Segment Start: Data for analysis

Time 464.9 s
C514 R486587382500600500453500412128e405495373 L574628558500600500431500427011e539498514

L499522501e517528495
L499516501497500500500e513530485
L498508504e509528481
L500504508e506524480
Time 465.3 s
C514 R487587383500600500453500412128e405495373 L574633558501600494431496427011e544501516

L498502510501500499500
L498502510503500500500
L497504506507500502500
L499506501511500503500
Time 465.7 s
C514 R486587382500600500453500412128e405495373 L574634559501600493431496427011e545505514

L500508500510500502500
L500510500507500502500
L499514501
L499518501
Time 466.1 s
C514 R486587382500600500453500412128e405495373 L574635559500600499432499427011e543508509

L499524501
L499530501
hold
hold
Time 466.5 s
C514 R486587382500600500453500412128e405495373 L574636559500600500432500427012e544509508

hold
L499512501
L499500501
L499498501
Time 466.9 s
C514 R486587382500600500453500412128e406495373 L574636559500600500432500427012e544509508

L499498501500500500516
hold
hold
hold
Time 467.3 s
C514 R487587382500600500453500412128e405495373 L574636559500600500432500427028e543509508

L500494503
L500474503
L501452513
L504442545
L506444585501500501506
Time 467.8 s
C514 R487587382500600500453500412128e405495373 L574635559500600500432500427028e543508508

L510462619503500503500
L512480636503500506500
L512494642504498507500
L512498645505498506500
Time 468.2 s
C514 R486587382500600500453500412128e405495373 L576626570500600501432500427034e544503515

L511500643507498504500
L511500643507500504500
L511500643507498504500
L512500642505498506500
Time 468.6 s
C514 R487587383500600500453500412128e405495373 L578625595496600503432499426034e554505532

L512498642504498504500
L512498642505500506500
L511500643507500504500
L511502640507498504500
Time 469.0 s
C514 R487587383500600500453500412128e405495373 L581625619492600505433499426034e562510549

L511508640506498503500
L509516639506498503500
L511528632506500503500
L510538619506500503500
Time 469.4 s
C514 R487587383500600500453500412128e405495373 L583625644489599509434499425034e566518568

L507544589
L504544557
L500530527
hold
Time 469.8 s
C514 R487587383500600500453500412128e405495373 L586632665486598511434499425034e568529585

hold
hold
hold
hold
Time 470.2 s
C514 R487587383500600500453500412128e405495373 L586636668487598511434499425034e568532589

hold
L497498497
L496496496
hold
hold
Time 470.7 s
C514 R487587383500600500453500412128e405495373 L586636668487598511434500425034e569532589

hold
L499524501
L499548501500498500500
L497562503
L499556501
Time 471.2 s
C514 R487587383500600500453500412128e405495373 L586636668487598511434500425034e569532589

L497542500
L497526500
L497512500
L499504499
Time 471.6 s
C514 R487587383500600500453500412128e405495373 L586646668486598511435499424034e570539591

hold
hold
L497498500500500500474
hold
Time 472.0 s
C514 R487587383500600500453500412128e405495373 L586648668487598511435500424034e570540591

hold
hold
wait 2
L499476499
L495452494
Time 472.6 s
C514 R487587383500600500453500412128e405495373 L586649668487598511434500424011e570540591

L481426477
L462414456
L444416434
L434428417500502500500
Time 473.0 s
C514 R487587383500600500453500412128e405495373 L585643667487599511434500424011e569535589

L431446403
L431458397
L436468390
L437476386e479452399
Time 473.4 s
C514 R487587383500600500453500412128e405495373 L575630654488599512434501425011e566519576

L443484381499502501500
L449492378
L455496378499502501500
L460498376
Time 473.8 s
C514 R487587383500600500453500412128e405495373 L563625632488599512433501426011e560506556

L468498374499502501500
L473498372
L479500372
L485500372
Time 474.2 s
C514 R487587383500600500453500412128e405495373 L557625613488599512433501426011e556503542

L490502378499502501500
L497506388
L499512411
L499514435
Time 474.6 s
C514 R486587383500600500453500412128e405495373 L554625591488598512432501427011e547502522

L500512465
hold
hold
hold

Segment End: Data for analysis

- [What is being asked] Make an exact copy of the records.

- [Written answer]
Time 464.9 s
C514 R486587382500600500453500412128e405495373 L574628558500600500431500427011e539498514

L499522501e517528495
L499516501497500500500e513530485
L498508504e509528481
L500504508e506524480
Time 465.3 s
C514 R487587383500600500453500412128e405495373 L574633558501600494431496427011e544501516

L498502510501500499500
L498502510503500500500
L497504506507500502500
L499506501511500503500
Time 465.7 s
C514 R486587382500600500453500412128e405495373 L574634559501600493431496427011e545505514

L500508500510500502500
L500510500507500502500
L499514501
L499518501
Time 466.1 s
C514 R486587382500600500453500412128e405495373 L574635559500600499432499427011e543508509

L499524501
L499530501
hold
hold
Time 466.5 s
C514 R486587382500600500453500412128e405495373 L574636559500600500432500427012e544509508

hold
L499512501
L499500501
L499498501
Time 466.9 s
C514 R486587382500600500453500412128e406495373 L574636559500600500432500427012e544509508

L499498501500500500516
hold
hold
hold
Time 467.3 s
C514 R487587382500600500453500412128e405495373 L574636559500600500432500427028e543509508

L500494503
L500474503
L501452513
L504442545
L506444585501500501506
Time 467.8 s
C514 R487587382500600500453500412128e405495373 L574635559500600500432500427028e543508508

L510462619503500503500
L512480636503500506500
L512494642504498507500
L512498645505498506500
Time 468.2 s
C514 R486587382500600500453500412128e405495373 L576626570500600501432500427034e544503515

L511500643507498504500
L511500643507500504500
L511500643507498504500
L512500642505498506500
Time 468.6 s
C514 R487587383500600500453500412128e405495373 L578625595496600503432499426034e554505532

L512498642504498504500
L512498642505500506500
L511500643507500504500
L511502640507498504500
Time 469.0 s
C514 R487587383500600500453500412128e405495373 L581625619492600505433499426034e562510549

L511508640506498503500
L509516639506498503500
L511528632506500503500
L510538619506500503500
Time 469.4 s
C514 R487587383500600500453500412128e405495373 L583625644489599509434499425034e566518568

L507544589
L504544557
L500530527
hold
Time 469.8 s
C514 R487587383500600500453500412128e405495373 L586632665486598511434499425034e568529585

hold
hold
hold
hold
Time 470.2 s
C514 R487587383500600500453500412128e405495373 L586636668487598511434499425034e568532589

hold
L497498497
L496496496
hold
hold
Time 470.7 s
C514 R487587383500600500453500412128e405495373 L586636668487598511434500425034e569532589

hold
L499524501
L499548501500498500500
L497562503
L499556501
Time 471.2 s
C514 R487587383500600500453500412128e405495373 L586636668487598511434500425034e569532589

L497542500
L497526500
L497512500
L499504499
Time 471.6 s
C514 R487587383500600500453500412128e405495373 L586646668486598511435499424034e570539591

hold
hold
L497498500500500500474
hold
Time 472.0 s
C514 R487587383500600500453500412128e405495373 L586648668487598511435500424034e570540591

hold
hold
wait 2
L499476499
L495452494
Time 472.6 s
C514 R487587383500600500453500412128e405495373 L586649668487598511434500424011e570540591

L481426477
L462414456
L444416434
L434428417500502500500
Time 473.0 s
C514 R487587383500600500453500412128e405495373 L585643667487599511434500424011e569535589

L431446403
L431458397
L436468390
L437476386e479452399
Time 473.4 s
C514 R487587383500600500453500412128e405495373 L575630654488599512434501425011e566519576

L443484381499502501500
L449492378
L455496378499502501500
L460498376
Time 473.8 s
C514 R487587383500600500453500412128e405495373 L563625632488599512433501426011e560506556

L468498374499502501500
L473498372
L479500372
L485500372
Time 474.2 s
C514 R487587383500600500453500412128e405495373 L557625613488599512433501426011e556503542

L490502378499502501500
L497506388
L499512411
L499514435
Time 474.6 s
C514 R486587383500600500453500412128e405495373 L554625591488598512432501427011e547502522

L500512465
hold
hold
hold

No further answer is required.